Backlog at September 30, 2023, was $38.8 million, down 19% and 13% from September 30, 2022 and June 30, 2023, respectively. Approximately 40% of backlog is expected to ship beyond the fourth quarter of 2023.
Order and backlogs are key performance metrics the management uses to analyze and measure the Company’s financial performance and results of operations. Please see “Key Performance Indicators” for a further explanation of the use and how these metrics are calculated.
Fourth Quarter and Full Year 2023 Outlook
The Company is moderating its expectations for the remainder of 2023 to reflect the recent shift in customer demand.
Duncan Gilmour, Chief Financial Officer, commented, “Given the change in customer behavior regarding project timing, order push outs and decisions on future projects, we believe it is prudent to moderate our expectations for the fourth quarter. We currently expect that next year will have a slower start than we originally anticipated and will gradually improve as we execute on our growth plans.”
Revenue for the fourth quarter of 2023 is expected to be approximately $28 million to $30 million with gross margin of approximately 45%. Fourth quarter 2023 operating expenses, including amortization, are expected to be approximately $11.7 million. Intangible asset amortization is expected to be approximately $515,000 pre-tax, which is approximately $430,000 after tax, or $0.04 per share. Net interest income for the fourth quarter is expected to be similar to the third quarter. The effective tax rate is expected to be approximately 16% for the fourth quarter. Weighted average shares are expected to be about 12.2 million in the fourth quarter.
Fourth quarter 2023 estimated EPS is expected to be in the range of $0.08 to $0.13, while fourth quarter estimated adjusted EPS (Non-GAAP)(2) is expected to be in the range of $0.12 to $0.17.
For the full year of 2023, the Company is updating its guidance as follows:
(as of November 3, 2023) |
Current 2023 Guidance |
Previous Guidance |
Revenue |
$125 million to $127 million |
$127 million to $131 million |
Gross margin |
Unchanged |
Approximately 46% |
Operating expenses |
~$47 million |
$46 million to $47 million |
Intangible asset amort expense |
Unchanged |
Approximately $2.1 million |
Intangible asset amort exp. after tax |
Unchanged |
Approximately $1.7 million |
Effective tax rate |
Unchanged |
16% to 17% |
Capital expenditures |
Unchanged |
1% to 2% of sales |
The foregoing guidance is based on management’s current views with respect to operating and market conditions and customers’ forecasts. It also assumes macroeconomic conditions remain unchanged through the end of the year and does not take into account any extraordinary non-operating expenses that may occur from time to time. Actual results may differ materially from what is provided here today as a result of, among other things, the factors described under “Forward-Looking Statements” below. Further information about non-GAAP measures can be found under “Non-GAAP Financial Measures” and the reconciliations of GAAP financial measures to non-GAAP financial measures that accompany this press release.
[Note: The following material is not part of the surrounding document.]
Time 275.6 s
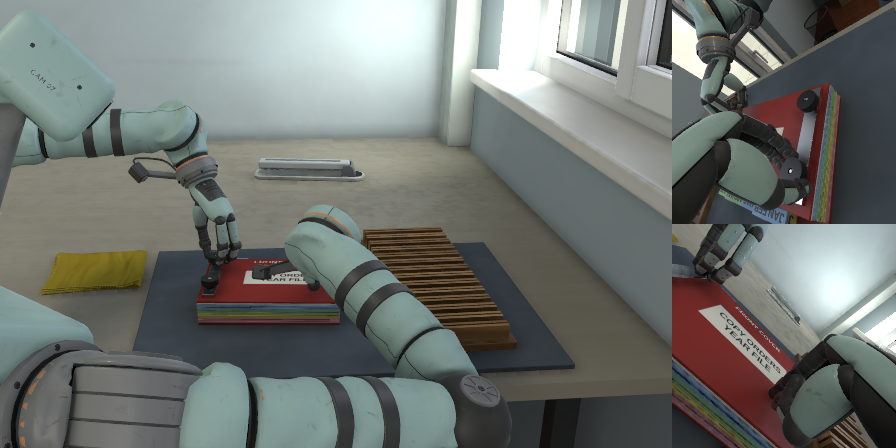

_________________________________________ |
(2) Fourth quarter 2023 estimated adjusted EPS is a forward-looking non-GAAP financial measure. Further information can be found under “Forward-looking Non-GAAP Financial Measures.” See also the reconciliations of GAAP financial measures to non-GAAP financial measures that accompany this press release. |
Conference Call and Webcast
The Company will host a conference call and webcast today at 8:30 a.m. ET. During the conference call, management will review the financial and operating results and discuss inTEST’s corporate strategy and outlook. A question-and-answer session will follow. To listen to the live call, dial (201) 689-8263. In addition, the webcast and slide presentation may be found at https://www.intest.com/investor-relations.
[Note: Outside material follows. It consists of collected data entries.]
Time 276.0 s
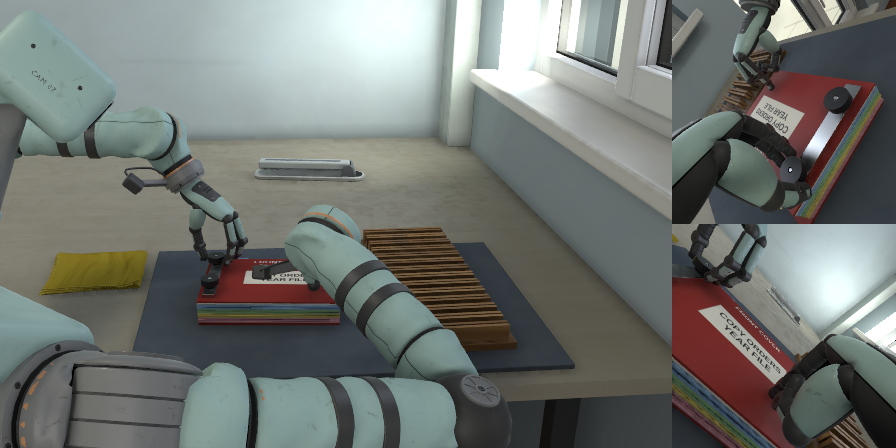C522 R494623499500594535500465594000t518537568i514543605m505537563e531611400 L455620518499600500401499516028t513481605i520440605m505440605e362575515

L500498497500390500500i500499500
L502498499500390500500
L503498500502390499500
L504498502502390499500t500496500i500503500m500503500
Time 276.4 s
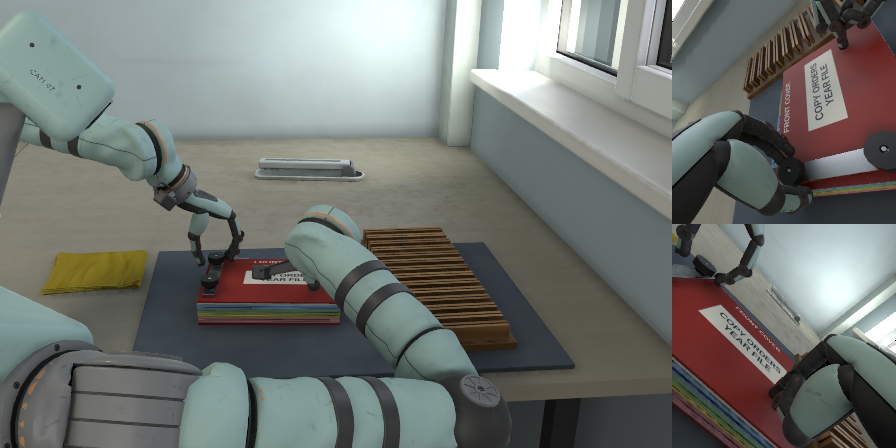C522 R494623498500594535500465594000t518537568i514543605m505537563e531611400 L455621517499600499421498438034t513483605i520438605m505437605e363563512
A telephonic replay will be available from 11:30 a.m. ET on the day of the call through Friday, November 10, 2023. To listen to the archived call, dial (412) 317-6671 and enter replay pin number 13741799. The webcast replay can be accessed via the investor relations section at www.intest.com, where a transcript will also be posted once available.
About inTEST Corporation
inTEST Corporation is a global supplier of innovative test and process technology solutions for use in manufacturing and testing in key target markets including automotive/EV, defense/aerospace, industrial, life sciences, and security, as well as both the front-end and back-end of the semiconductor manufacturing industry. Backed by decades of engineering expertise and a culture of operational excellence, inTEST solves difficult thermal, mechanical, and electronic challenges for customers worldwide while generating strong cash flow and profits. inTEST’s strategy leverages these strengths to grow organically and with acquisitions through the addition of innovative technologies, deeper and broader geographic reach, and market expansion. For more information, visit www.intest.com.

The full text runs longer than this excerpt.